- Alia, de 19 anos, fugiu de Daykundi para Cabul para evitar o casamento e se matriculou em um curso de inglês, em meio às restrições de educação para meninas no Afeganistão.
- No país, escolas formais para meninas são proibidas desde 2021 para maiores de 12 anos; opções atuais são cursos privados caros e madrasas, que não substituem a educação formal.
- Muitas meninas enfrentam o futuro sem possibilidade de estudar ou trabalhar, levando milhões a considerarem o casamento como única saída.
- Shama, 18 anos, casou-se há quatro anos por pressão da mãe e hoje é mãe de duas filhas; ela lamenta ter perdido a chance de estudar e se tornar médica.
- Autoridades talibãs dizem haver avanços, como permissões para mulheres administrarem negócios, mas a maioria das meninas continua sem acesso à educação além da ensino fundamental, gerando continuidade de discriminação e insegurança.
Alia, cuja identidade foi preservada por segurança, viajou de sua aldeia até Kabul para fugir de um casamento forçado. A viagem de taxi ocorreu no ano passado, com a companhia de uma prima, sob regras que exigem que mulheres viagem acompanhadas por um parente masculino.
A chegada a Kabul marcou o início de uma tentativa de aprendizado: Alia se matriculou em um curso de inglês, uma opção cara e limitada a quem pode pagar. Educação formal continua interrompida para meninas acima de 12 anos no país.
Quase cinco anos se passaram desde a proibição imposta pelo regime talibã. Enquanto milhões de garotas ficam sem educação além do ensino básico, muitas famílias veem o casamento como única saída prática para as jovens.
A história de Alia não é comum apenas pela bravura; ela pertence a uma família com condições financeiras para buscar oportunidades, algo raro em um país com baixos índices de acesso básico conforme a ONU.
Antes da proibição, os pais de Alia encorajavam o sonho de se tornar piloto. Hoje, eles sugerem casamento como opção mais viável, embora continuem apoiando o curso de inglês com recursos próprios.
Entre as propostas de casamento, a jovem teme ser forçada a aceitar um matrimônio que lhe negaria liberdade. A resistência é marcada por promessas de espera, caso a família respeite sua autonomia.
Em Kabul, Shama enfrenta realidade semelhante. Migrou do estudo para a maternidade bem cedo, aos 18 anos, após pressão da mãe, em meio a um país em que meninas não têm garantia de escola.
A mãe de Shama, Kamila, trabalhou como faxineira para sustentar as filhas após a morte do marido. Ela relata o medo de interferência de autoridades e a perda de oportunidades para as filhas.
Shama lamenta ter perdido a chance de se tornar médica e relata desgaste emocional ao ver personagens femininas trabalhando ou estudando em filmes. A família ainda a apoia, mas a sensação de prisão persiste.

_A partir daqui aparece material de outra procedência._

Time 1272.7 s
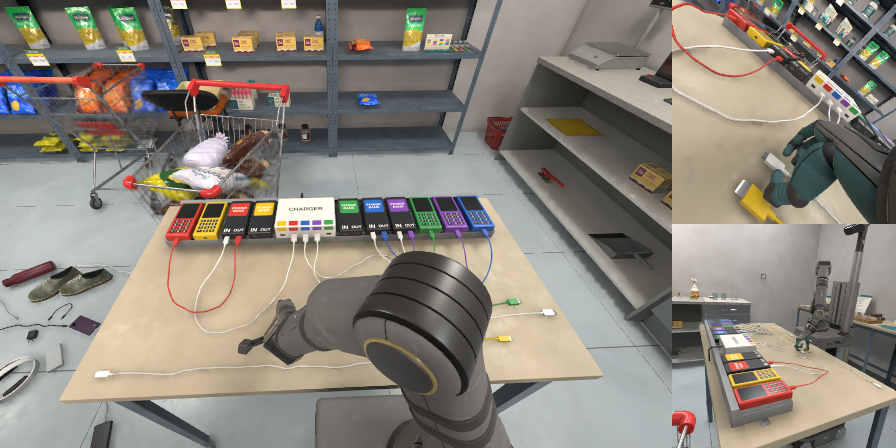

A irmã de Shama, Nora, tem 18 anos e teme enfrentar o mesmo destino. Ela deseja continuar os estudos, mas acredita que a escola não reabrirá sob o governo talibã em tempo próximo.
Desde 2021, a resposta oficial sobre a reabertura das escolas para meninas tem variado, indo de questões de segurança a falta de confirmação. Atualmente, autoridades citam decisão não tomada pela liderança.
Em meio a relatos, o ministro da Educação afirma que cerca de sete milhões de meninos e cinco milhões de meninas estudam no país, mantendo restrição à educação além do sexto ano como tema separado.
Consultado, o porta-voz Hamdullah Fitrat evitou foto com a imprensa e repetiu a necessidade de resposta da educação. O ministério não respondeu a perguntas sobre o tema.
As entrevistas revelam divergências dentro do governo talibã sobre a educação feminina, enquanto a liderança suprema mantém posição rígida. Enquanto isso, a vida diária das mulheres fica cada vez mais restrita.
Para muitas, a percepção é de abandono internacional. Alia aponta que, sem apoio efetivo, mudanças significativas parecem distantes e improváveis no curto prazo.
Kamila dirige uma mensagem aos pais de todo o mundo: permitir que as filhas estudem e trabalhem pode abrir caminhos de independência, algo que, no Afeganistão, permanece distante para muitas famílias.